Well, we were. It’s the best Christmas story ever. For me, I’m sure part of it is how the story evoked memories of my late, great aunts Hilda and Lois — especially Lois, who was my own version of Cousin Sook. Here’s Lois in her cabin’s kitchen, where I saw with her on her lap as a little boy and helped her mix cake batter and bake pecan cookies:

I had no idea at all how poor she and Hilda were until I saw that photo in adulthood. That cabin was a kind of Tom Bombadil’s cottage to me as a little boy. It looks so shabby here, and I guess it was, but that’s not how I remember it:

A retired priest friend who had ministered to Lois and Hilda back in the 1970s, when they lived here, asked me a few years ago why it was that the family let those old women, then nearing 80, live in such hardscrabble conditions. Good question. I put it to my dad, who just laughed.

“Hell, you couldn’t get those old ladies to do nothin’ they didn’t want to do,” he said. It’s true. I can remember that much. They were indomitable. Here they were as Red Cross nurses in World War I, in France:

For me, I think the tears came mostly from how the Capote story evoked all those memories of my own early childhood with Lois and Hilda, who were my great-grandmother’s sisters. That world no longer exists. There is nothing left of it, except in my memory, and in the memories of Southern children who were fortunate enough to have had it.

By the way, do you remember the Fruitcake Lady from Jay Leno’s Tonight Show? She was a bossypants nonagenerian who had been Capote’s Aunt Tiny. She was awesome beyond awesome. Take a look at this clip of one of her “Ask The Fruitcake Lady” segments: (it’s NSFW):

[youtube https://www.youtube.com/watch?v=iB_gMQ8DBqA]

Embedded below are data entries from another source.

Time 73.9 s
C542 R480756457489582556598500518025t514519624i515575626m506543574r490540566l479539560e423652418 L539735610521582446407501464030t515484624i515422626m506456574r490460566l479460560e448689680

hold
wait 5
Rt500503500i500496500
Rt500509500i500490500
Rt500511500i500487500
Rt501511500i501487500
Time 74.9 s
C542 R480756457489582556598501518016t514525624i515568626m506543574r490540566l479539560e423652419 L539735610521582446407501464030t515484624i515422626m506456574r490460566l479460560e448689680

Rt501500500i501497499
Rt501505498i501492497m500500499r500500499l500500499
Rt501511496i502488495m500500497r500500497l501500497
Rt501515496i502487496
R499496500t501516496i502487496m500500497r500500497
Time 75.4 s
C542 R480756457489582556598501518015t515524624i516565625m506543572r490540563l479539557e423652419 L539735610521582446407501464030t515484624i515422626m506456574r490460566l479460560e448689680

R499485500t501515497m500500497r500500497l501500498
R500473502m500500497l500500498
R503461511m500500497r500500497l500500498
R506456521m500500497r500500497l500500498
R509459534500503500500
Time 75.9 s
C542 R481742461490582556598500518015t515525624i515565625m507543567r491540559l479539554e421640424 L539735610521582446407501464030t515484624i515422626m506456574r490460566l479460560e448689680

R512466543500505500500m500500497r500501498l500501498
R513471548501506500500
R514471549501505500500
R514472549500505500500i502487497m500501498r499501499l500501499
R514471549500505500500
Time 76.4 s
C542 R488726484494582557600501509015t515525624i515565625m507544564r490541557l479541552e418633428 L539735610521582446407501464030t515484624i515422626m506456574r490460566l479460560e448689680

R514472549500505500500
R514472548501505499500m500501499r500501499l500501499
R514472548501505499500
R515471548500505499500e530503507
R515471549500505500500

Bitter Southerner has a good remembrance of Aunt Tiny (Marie Rudisill), who was the kind of dame old-timey Southerners call “a pistol.” Anyway, please read “A Christmas Memory,” aloud, by the fire, to your kids. Lucas and Nora just came in from playing in the snow. They’re cold and wet, and warming up by the fire. There will be more stories today, but none can possibly be as good as the one we read last night. And that is a Christmas memory for our family.